I. Nature of the Matter before the Court
Plaintiff is in custody at the Hutchinson Correctional Facility in Hutchinson, Kansas. On September 21, 2023, the Court entered a Memorandum and Order to Show Cause (Doc. 4) (“MOSC”) granting Plaintiff an opportunity to show good cause why his Complaint should not be dismissed or to file an amended complaint to cure the deficiencies set forth in the MOSC. This matter is before the Court for screening Plaintiff's Amended Complaint (Doc. 5). The Court's screening standards are set forth in the Court's MOSC.

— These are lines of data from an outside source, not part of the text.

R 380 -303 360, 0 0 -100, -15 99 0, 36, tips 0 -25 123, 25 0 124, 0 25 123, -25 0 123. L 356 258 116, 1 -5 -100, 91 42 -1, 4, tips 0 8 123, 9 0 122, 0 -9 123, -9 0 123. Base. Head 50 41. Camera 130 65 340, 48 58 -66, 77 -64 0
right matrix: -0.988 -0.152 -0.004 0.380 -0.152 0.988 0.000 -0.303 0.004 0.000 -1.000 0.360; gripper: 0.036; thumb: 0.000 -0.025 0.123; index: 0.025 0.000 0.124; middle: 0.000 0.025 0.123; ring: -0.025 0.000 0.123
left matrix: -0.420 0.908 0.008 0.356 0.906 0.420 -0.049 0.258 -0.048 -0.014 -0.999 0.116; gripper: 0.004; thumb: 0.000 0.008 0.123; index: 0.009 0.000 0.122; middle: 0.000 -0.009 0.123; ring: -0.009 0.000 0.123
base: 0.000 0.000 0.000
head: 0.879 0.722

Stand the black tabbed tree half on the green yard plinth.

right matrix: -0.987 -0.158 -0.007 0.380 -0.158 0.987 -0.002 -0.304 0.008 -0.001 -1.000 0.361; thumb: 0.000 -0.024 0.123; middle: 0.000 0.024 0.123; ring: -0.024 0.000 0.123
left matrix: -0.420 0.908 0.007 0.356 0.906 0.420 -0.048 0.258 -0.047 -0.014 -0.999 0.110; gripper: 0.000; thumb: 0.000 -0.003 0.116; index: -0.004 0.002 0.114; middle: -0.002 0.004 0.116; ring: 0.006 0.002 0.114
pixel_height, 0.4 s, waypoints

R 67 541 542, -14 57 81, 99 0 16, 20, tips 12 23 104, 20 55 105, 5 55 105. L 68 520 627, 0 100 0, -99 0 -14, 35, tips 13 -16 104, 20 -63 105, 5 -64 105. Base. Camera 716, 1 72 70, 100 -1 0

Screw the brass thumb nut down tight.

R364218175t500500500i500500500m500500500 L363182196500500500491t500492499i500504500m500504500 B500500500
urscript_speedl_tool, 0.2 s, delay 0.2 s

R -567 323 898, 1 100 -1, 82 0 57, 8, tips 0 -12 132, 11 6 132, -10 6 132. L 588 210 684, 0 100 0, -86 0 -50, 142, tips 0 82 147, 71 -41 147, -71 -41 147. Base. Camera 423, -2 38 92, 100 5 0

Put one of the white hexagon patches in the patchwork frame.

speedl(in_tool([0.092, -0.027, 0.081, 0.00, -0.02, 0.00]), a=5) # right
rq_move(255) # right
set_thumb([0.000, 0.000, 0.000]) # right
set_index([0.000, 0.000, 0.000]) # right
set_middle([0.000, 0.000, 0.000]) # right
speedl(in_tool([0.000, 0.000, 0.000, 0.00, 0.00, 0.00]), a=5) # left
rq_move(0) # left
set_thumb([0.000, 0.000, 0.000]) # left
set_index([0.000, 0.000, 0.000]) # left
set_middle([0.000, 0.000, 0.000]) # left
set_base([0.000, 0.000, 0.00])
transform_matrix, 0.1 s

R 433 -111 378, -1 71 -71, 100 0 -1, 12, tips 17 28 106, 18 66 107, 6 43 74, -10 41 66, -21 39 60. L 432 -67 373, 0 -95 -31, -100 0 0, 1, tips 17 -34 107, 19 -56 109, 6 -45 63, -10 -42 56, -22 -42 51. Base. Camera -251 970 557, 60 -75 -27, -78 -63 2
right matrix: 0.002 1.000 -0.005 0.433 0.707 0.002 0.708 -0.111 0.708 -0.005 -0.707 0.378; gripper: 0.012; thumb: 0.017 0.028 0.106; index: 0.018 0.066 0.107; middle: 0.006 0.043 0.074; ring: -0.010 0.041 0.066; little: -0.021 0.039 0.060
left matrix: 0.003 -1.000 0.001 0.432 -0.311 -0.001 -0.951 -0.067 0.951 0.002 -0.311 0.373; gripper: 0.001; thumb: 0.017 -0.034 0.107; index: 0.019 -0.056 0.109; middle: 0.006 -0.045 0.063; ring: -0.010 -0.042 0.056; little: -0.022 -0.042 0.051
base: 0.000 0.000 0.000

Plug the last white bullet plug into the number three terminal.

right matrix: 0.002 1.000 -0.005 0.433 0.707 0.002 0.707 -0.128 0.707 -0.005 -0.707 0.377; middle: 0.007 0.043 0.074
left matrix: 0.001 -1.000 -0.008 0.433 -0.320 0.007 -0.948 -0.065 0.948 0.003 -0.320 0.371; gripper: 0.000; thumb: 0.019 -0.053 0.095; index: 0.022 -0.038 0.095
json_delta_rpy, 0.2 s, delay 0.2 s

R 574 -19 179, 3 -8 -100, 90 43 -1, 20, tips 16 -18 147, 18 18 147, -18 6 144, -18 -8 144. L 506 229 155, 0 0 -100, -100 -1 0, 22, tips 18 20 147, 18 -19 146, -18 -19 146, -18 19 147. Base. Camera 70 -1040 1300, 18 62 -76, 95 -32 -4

The Court noted in the MOSC that Plaintiff's claims relate to his state criminal proceedings and conviction, and that he made similar claims in Case No. 22-3298. In his Amended Complaint, Plaintiff continues to make claims regarding his state criminal case and the evidence used in his state criminal prosecution. Plaintiff's claims center on his alleged denial of the opportunity to re-test biological evidence in his criminal trial. Plaintiff alleges that Defendant Vallery Fornow was a chemist at the Johnson County Criminalistic Laboratory (“JCCL”) which was “assigned by the defense to run lab tests on evidence.” (Doc. 5, at 1-2.) Plaintiff alleges that he was convicted because “DNA was the only evidence in [the] case” and the state did not allow Plaintiff to re-test the evidence before his trial. Id. at 2. Plaintiff alleges that this violated his due process right to prove his innocence before his trial. Id.
The Court advised Plaintiff in Case No. 22-3298 that:
the United States Supreme Court has made clear that “a state prisoner's claim for damages is not cognizable under 42 U.S.C. § 1983 if ‘a judgment in favor of the plaintiff would necessarily imply the invalidity of his conviction or sentence,' unless the prisoner can demonstrate that the conviction or sentence has previously been invalidated.” See Edwards v. Balisok, 520 U.S. 641, 643 (1997) (quoting Heck v. Humphrey, 512 U.S. 477, 487 (1994)). Thus, to the extent that the current complaint asserts arguments that, if successful, would necessarily imply the invalidity of the related state-court convictions, those arguments would be subject to dismissal unless Plaintiff can demonstrate that those convictions have been invalidated.Shields v. City of Olathe, Kansas, Case No. 22-3298-JWL, Doc. 3, at n. 2 (D. Kan. Dec. 7, 2022).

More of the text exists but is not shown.